The cellar door sits on the edge of Ballarat’s old rail line, corrugated iron glowing in late-afternoon gold. Inside, the temperature drops and the smell changes—wet oak, stone fruit, distant campfire. Barrels crowd each other like commuters who’ve missed the last train, each one busy fermenting something unrevealed. I was waved through the roller door a week before the public will see any of this, a quiet favour that feels a little like reading tomorrow’s newspaper today.
Ed and Fiona Nolle—the couple behind Dollar Bill Brewing—move between casks with the calm of people who trust wild yeast more than spreadsheets. They talk about their blends the way musicians talk about bootleg recordings: unrepeatable, sometimes risky, worth every misstep. Local honey, roadside apples, farm-gate grains—all invited to misbehave in French oak until they taste like nothing on the market shelf. The late Anthony Bourdain would have found solace here—a place where wild yeast, honest labor and borrowed family tables blur into love.
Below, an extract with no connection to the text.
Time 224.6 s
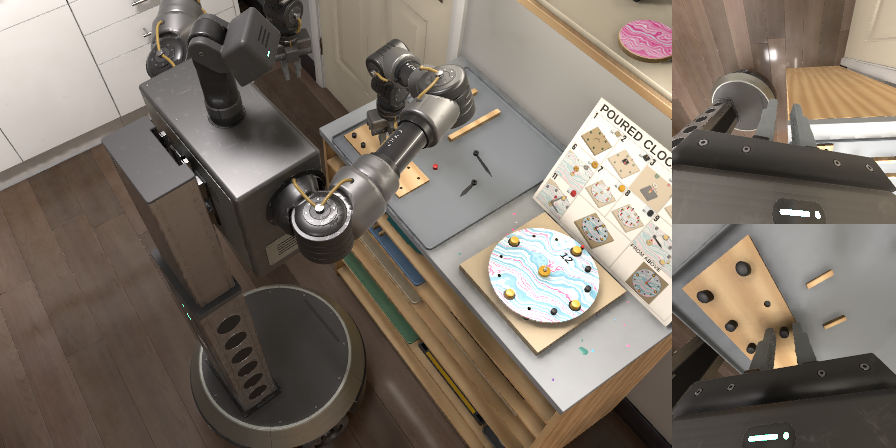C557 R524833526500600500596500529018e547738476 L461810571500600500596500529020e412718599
I’m handed a glass of primrose-hued beer still sleeping on fresh cherries. It bites, then blooms: complex twang, marzipan whisper, a memory of bush smoke. The barrel is only halfway through its journey. "Give it six months,” Ed says, "and it’ll finish its sentence.” He’s smiling, but he’s not joking.
The Seasonal Conspirators
The Rare Oak Society, their tiny membership program (200 slots, no more—they’re out of square footage), is built around four seasonal shipments. A simple idea, except each one is anchored by a chef who treats beer like an ingredient, not a prop.
- Spring
— Rob Kabboard
A culinary savant who treats fermentation like higher math. He creates plates like a tangle of snap-fresh greens, pickled tendrils, and goat’s-cheese snow, calibrated to crackle against a bright saison touched with finger lime.
- Summer
— Telina Menzies
Telina lives to work with whatever the season offers: charred mango, green prawns, pineapple that’s flirting with fermentation itself. Telina imagines blistered pineapple ceviche—meets a bracing wild cider; the whole pairing fizzes like saltwater on sunburned skin.
- Autumn
— David Willcocks
He can roast a beet until it tastes like an expensive burgundy. For autumn expect something like a smoky kangaroo tartare brushed with pepperberry. The beer beside it is mahogany-dark and smells faintly of sultanas and campfire wood.
- Winter
— Tim Bone
Hometown hero, toastie titan, unashamed comfort-food addict. Picture a croque-madame stacked like a novella, raclette oozing through every page, served with ale that drops cocoa and dried fig notes all over the scene.
These Chefs are here for indulgent reasons, not just "culinary collaborations.” They’re here because a passion drives them and the beer summons food that can keep up—and because sharing a drink with people who know their way around fire and acid makes the whole thing feel like a family lunch that got gloriously out of hand.
Behind the Curtain
Back in the barrel room, Fiona knocks a stave, listening for a note only she seems to hear. "This one’s ready to blend,” she says, drawing a crystal clear drop that smells of hayfields and apricots. She blends it into a sour red from another barrel, tastes, pauses. "Needs some blended notes of that cherry barrel.” It’s jazz, not classical; intuition, not formula.
None of this choreography is taken lightly as it forms a fundamental part of the small cellar-door bar they’ll open later this year. The Rare Oak Society membership is the workaround—an invitation to experience the experiments while the paint is still drying. Each shipment lands with tasting notes, culinary pairings, a music suggestion and the occasional in joke scribbled in the margins. Open a bottle and you can almost hear the barrels breathing and a moment shared.
A Gift With a Pulse
Yes, this would make a fine Father’s Day present. It’s the kind of gift that shows up quarterly, nudging whoever receives it to slow down, pour two glasses, and maybe phone the person who sent it. But the real lure is selfish: signing up means a year-long correspondence with people who refuse to let flavour be boring.
And if you snag a second box for yourself? Call it self-care, why not? Join us here.
So, if a box thuds onto your porch bearing Dollar Bill’s ornate bottles, crack one open. Call over someone whose stories you like. Taste, argue, laugh, repeat. That’s the point—of beer, of food, of family, of all the best things that take their time.